As it brought the People into publick Company, ſo it was ſurprizing how it brought them to crowd into the Churches, they inquir’d no more into who they ſat near to, or far from, what offenſive Smells they met with, or what condition the People ſeemed to be in, but looking upon themſelves all as ſo many dead Corpſes, they came to the Churches without the leaſt Caution, and crowded together, as if their Lives were of no Conſequence, compar’d to the Work which they came about there: Indeed, the Zeal which they ſhew’d in Coming, and the Earneſtneſs and Affection they ſhew’d in their Attention to what they heard, made it manifeſt what a Value People would all put upon the Worship of God, if they thought every Day they attended at the Church that it would be their Laſt.

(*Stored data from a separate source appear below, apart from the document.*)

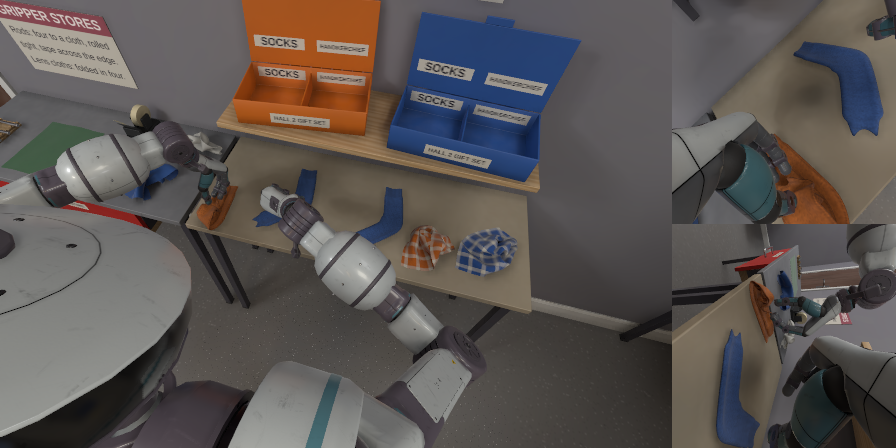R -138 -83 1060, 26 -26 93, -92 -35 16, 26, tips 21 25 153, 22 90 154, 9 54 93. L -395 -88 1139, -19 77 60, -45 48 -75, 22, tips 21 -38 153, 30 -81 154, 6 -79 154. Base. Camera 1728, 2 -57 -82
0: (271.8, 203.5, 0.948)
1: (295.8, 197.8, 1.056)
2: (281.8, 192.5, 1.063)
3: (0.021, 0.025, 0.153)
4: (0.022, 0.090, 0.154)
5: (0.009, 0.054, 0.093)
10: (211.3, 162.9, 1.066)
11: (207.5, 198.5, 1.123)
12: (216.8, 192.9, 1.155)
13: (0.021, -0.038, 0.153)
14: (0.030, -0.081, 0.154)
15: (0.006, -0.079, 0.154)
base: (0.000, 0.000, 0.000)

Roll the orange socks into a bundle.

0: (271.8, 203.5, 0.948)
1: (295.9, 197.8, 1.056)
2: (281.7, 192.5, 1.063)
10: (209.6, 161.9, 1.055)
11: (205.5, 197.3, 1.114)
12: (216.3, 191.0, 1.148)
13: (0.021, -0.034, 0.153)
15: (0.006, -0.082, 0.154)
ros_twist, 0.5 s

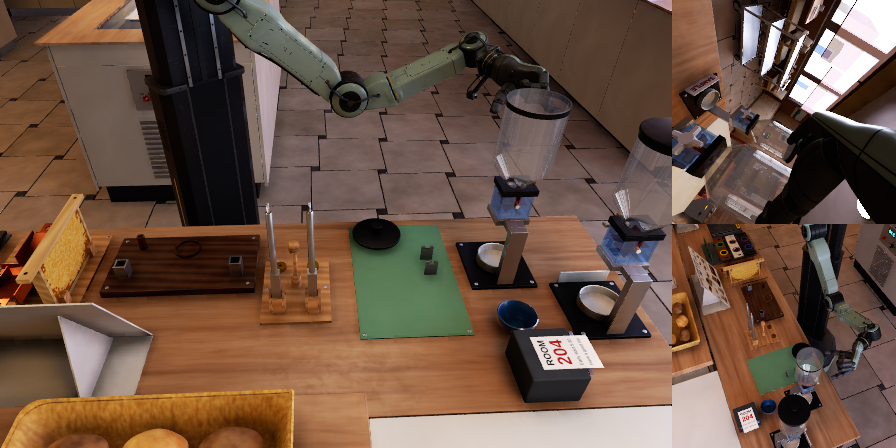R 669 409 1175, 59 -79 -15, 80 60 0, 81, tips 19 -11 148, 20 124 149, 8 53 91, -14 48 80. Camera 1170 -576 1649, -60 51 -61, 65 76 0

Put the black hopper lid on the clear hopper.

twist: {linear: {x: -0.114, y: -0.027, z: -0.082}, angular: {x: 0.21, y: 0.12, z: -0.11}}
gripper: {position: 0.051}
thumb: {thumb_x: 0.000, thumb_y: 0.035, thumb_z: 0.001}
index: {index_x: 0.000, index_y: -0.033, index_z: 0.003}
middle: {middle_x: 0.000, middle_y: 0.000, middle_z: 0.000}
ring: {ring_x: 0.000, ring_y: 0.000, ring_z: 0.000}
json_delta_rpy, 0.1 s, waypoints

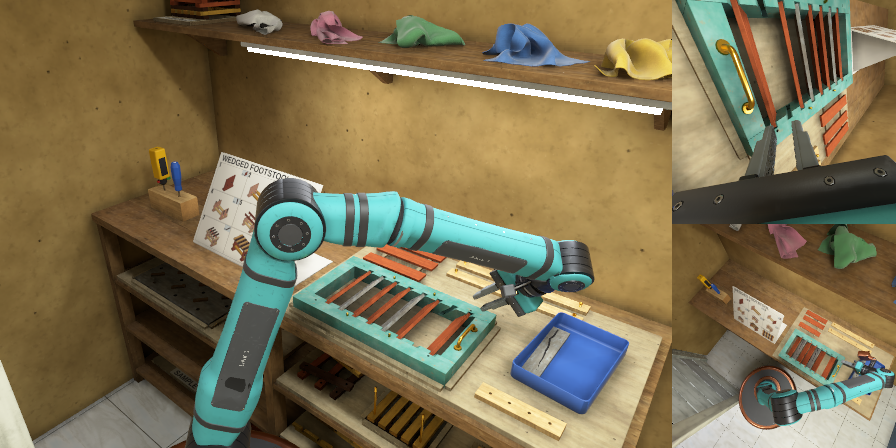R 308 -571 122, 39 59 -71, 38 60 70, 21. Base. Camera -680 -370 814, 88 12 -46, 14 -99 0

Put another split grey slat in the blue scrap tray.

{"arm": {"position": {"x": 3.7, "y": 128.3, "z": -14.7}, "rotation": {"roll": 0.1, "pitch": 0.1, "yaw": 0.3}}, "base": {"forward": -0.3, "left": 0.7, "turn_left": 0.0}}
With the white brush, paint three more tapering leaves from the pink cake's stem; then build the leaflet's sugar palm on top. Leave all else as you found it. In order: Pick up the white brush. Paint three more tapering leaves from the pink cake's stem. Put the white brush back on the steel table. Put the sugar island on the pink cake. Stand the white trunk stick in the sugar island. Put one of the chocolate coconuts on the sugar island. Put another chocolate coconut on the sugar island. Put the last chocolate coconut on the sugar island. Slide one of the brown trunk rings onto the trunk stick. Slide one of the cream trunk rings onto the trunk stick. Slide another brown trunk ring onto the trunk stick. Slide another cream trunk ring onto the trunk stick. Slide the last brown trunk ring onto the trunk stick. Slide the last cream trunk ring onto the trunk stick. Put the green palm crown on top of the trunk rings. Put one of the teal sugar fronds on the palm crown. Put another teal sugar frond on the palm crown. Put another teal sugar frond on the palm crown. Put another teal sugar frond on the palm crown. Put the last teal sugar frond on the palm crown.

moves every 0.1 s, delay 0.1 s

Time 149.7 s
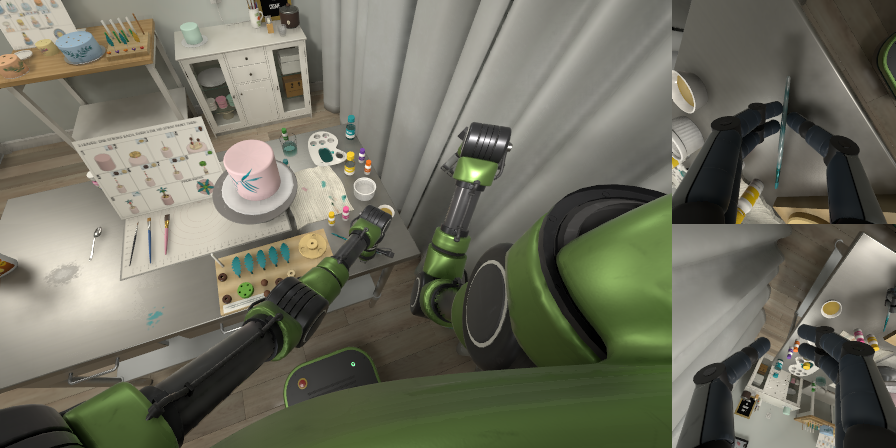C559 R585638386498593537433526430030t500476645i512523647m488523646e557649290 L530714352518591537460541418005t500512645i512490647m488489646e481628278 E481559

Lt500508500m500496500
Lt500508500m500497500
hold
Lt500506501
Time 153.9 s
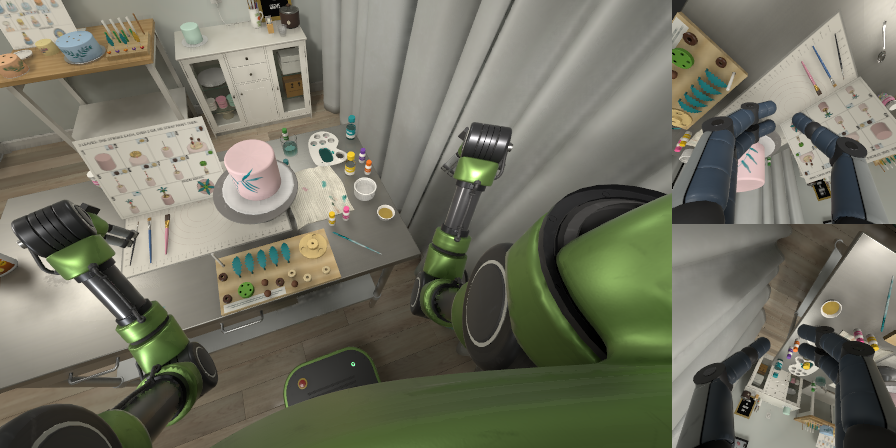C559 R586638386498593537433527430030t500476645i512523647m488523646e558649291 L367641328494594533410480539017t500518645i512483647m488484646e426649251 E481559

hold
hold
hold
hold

Nor was it without other ſtrange Effects, for it took away all Manner of Prejudice at, or Scruple about the Perſon who they found in the Pulpit when they came to the Churches. It cannot be doubted, but that many of the Miniſters of the Pariſh-Churches were cut off among others in ſo common and ſo dreadful a Calamity; and others had not Courage enough to ſtand it, but removed into the Country as they found Means for Eſcape, as then ſome Pariſh-Churches were quite vacant and forſaken, the People made no Scruple of deſiring ſuch Diſſenters as had been a few Years before depriv’d of their Livings, by Virtue of the Act of Parliament call’d, The Act of Uniformity to preach in the Churches, nor did the Church Miniſters in that Caſe make any Difficulty of accepting their Aſſiſtance, ſo that many of thoſe who they called ſilenced Miniſters, had their Mouths open’d on this Occaſion, and preach’d publickly to the People.